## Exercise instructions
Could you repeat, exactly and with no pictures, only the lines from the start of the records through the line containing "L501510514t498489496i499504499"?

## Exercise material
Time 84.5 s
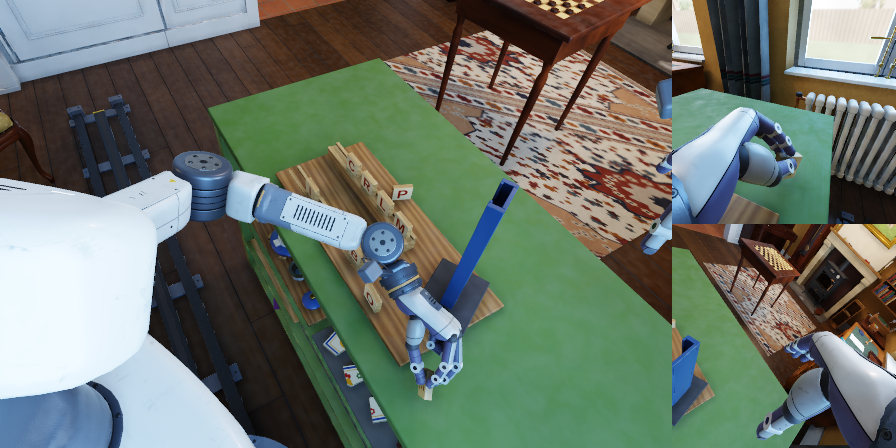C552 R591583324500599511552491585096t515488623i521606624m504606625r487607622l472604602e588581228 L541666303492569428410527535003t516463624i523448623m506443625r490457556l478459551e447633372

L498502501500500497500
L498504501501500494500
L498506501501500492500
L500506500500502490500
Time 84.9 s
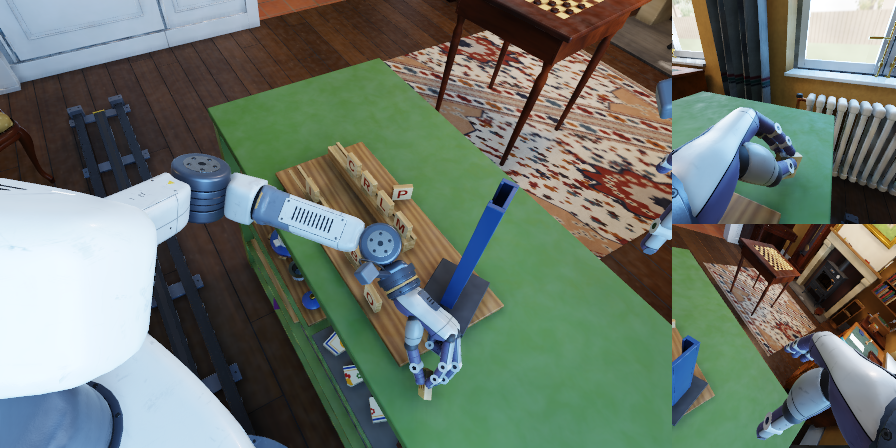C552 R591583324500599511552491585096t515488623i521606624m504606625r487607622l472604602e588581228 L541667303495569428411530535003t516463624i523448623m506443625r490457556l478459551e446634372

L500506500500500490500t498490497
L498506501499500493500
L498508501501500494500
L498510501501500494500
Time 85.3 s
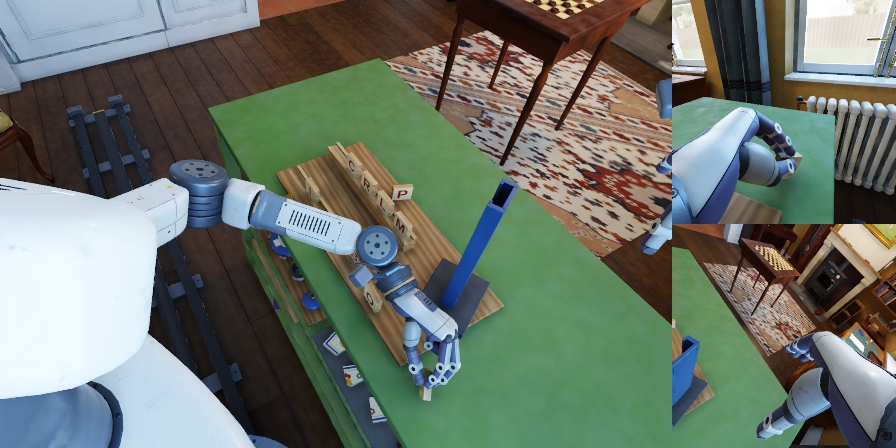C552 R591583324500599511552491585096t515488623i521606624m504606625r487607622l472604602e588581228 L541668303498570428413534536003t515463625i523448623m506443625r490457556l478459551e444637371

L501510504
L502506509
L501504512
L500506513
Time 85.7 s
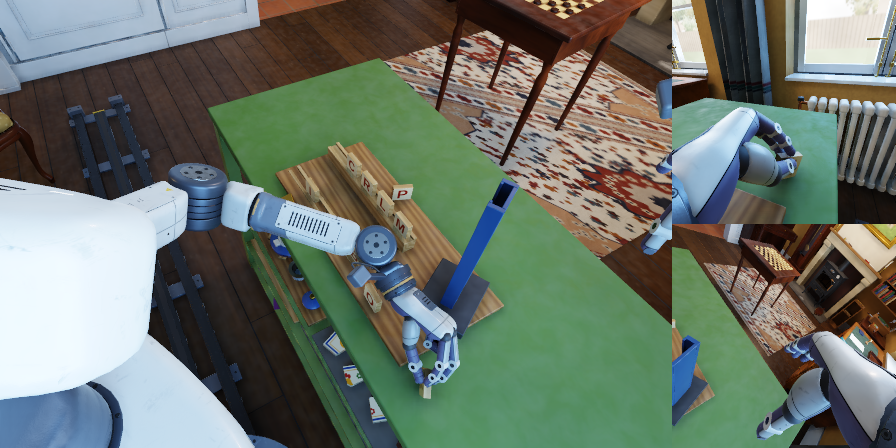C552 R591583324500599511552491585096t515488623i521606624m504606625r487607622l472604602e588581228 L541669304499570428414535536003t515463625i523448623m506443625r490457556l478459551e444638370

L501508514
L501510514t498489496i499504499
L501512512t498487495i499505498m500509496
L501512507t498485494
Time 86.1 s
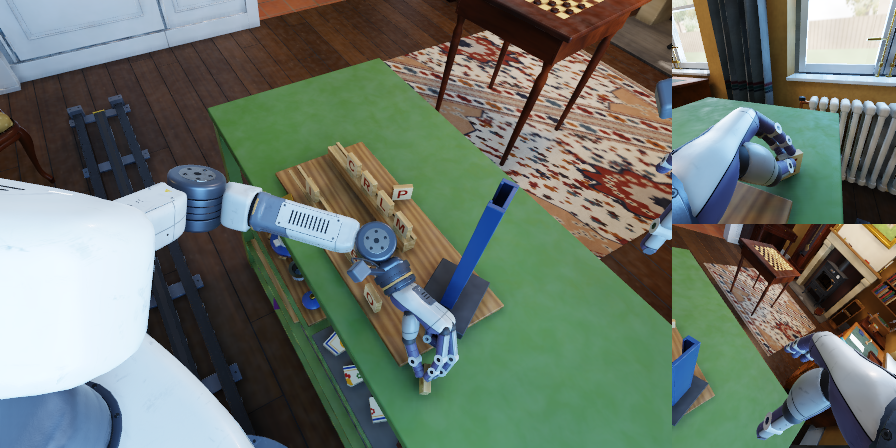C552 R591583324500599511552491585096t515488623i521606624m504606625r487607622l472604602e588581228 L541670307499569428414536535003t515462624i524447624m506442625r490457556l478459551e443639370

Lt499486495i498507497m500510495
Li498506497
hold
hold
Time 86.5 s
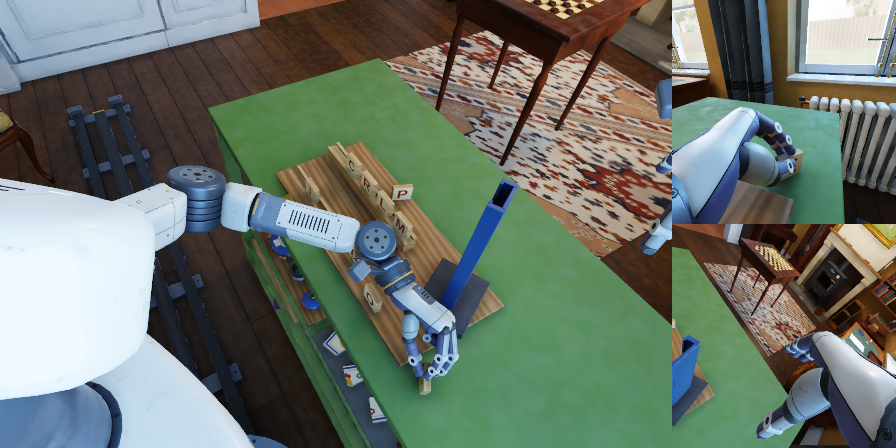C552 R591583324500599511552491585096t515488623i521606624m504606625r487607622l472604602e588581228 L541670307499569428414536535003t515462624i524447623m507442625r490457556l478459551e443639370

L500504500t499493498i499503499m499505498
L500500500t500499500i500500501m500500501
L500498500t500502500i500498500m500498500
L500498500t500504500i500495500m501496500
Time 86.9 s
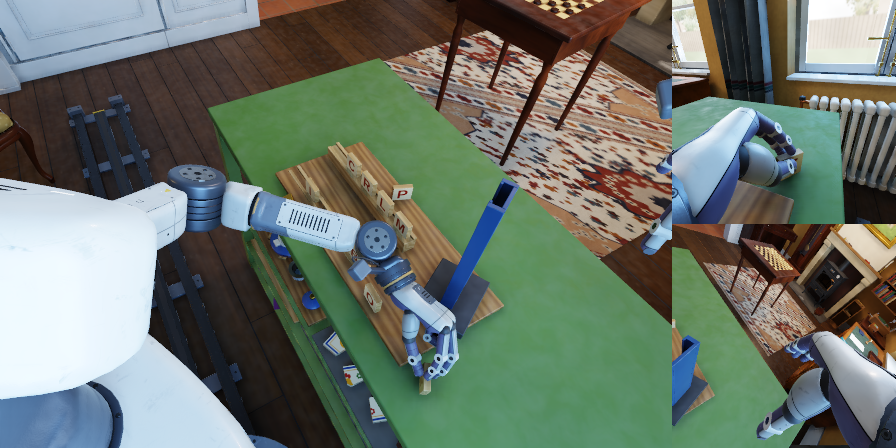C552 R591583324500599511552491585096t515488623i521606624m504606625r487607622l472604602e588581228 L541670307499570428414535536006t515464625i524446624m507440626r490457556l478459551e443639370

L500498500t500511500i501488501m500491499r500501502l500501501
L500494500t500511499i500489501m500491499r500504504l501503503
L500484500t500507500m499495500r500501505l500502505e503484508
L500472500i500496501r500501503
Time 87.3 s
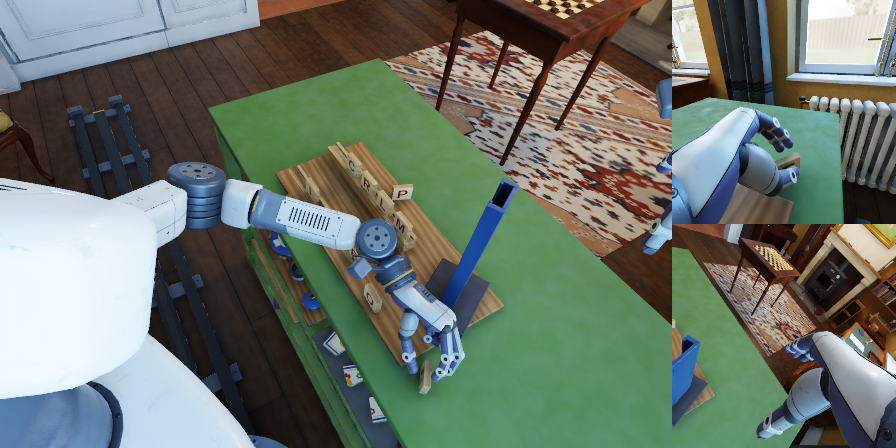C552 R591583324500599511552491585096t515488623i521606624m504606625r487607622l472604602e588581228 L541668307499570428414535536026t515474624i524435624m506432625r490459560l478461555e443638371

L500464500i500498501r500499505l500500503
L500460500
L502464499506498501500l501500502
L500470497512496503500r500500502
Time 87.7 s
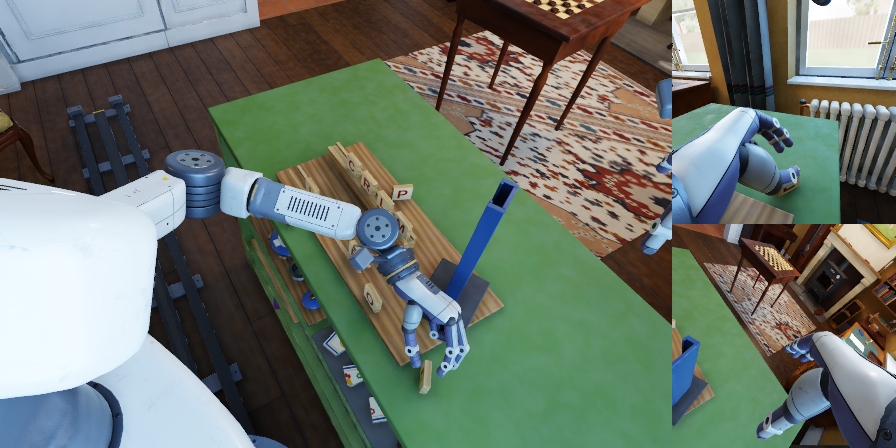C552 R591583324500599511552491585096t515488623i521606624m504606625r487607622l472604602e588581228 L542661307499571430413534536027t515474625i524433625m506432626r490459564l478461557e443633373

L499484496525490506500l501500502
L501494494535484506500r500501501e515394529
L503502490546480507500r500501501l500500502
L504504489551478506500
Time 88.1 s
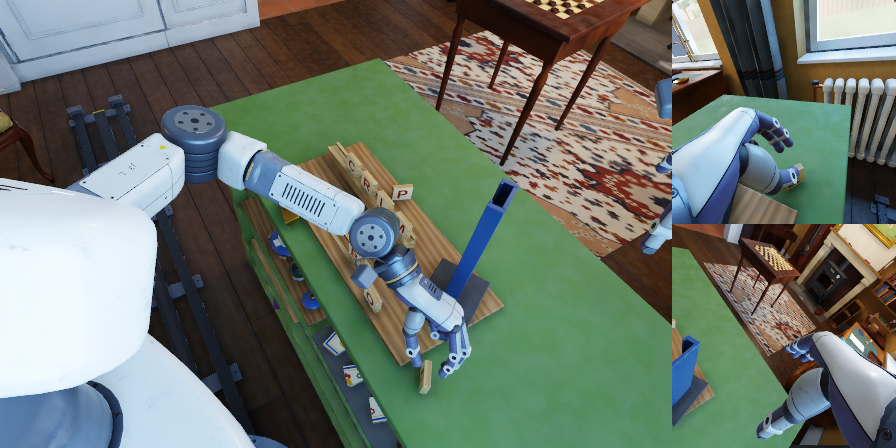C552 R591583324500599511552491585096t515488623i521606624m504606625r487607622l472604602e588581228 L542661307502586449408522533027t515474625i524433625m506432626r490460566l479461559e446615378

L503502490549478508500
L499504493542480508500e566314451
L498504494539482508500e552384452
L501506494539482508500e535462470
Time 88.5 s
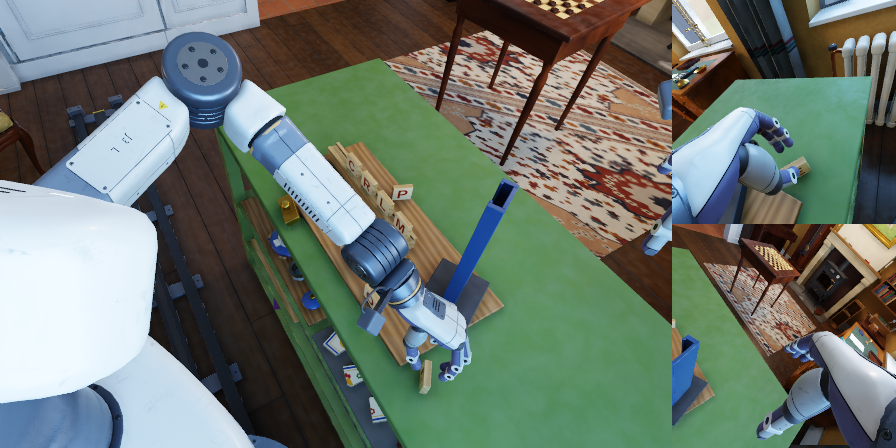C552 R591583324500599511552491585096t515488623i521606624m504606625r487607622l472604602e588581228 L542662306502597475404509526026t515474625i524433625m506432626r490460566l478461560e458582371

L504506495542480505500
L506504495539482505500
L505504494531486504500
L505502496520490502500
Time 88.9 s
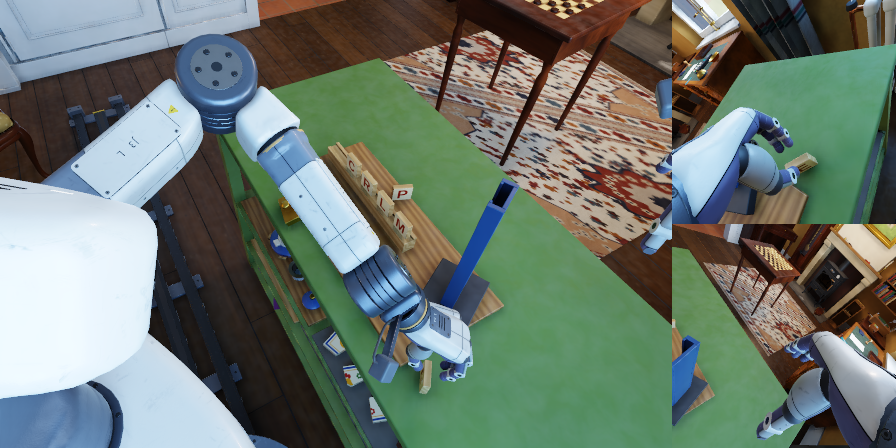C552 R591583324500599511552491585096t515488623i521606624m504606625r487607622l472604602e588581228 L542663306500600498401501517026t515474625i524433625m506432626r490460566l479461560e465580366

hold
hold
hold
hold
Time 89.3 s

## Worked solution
Time 84.5 s
C552 R591583324500599511552491585096t515488623i521606624m504606625r487607622l472604602e588581228 L541666303492569428410527535003t516463624i523448623m506443625r490457556l478459551e447633372

L498502501500500497500
L498504501501500494500
L498506501501500492500
L500506500500502490500
Time 84.9 s
C552 R591583324500599511552491585096t515488623i521606624m504606625r487607622l472604602e588581228 L541667303495569428411530535003t516463624i523448623m506443625r490457556l478459551e446634372

L500506500500500490500t498490497
L498506501499500493500
L498508501501500494500
L498510501501500494500
Time 85.3 s
C552 R591583324500599511552491585096t515488623i521606624m504606625r487607622l472604602e588581228 L541668303498570428413534536003t515463625i523448623m506443625r490457556l478459551e444637371

L501510504
L502506509
L501504512
L500506513
Time 85.7 s
C552 R591583324500599511552491585096t515488623i521606624m504606625r487607622l472604602e588581228 L541669304499570428414535536003t515463625i523448623m506443625r490457556l478459551e444638370

L501508514
L501510514t498489496i499504499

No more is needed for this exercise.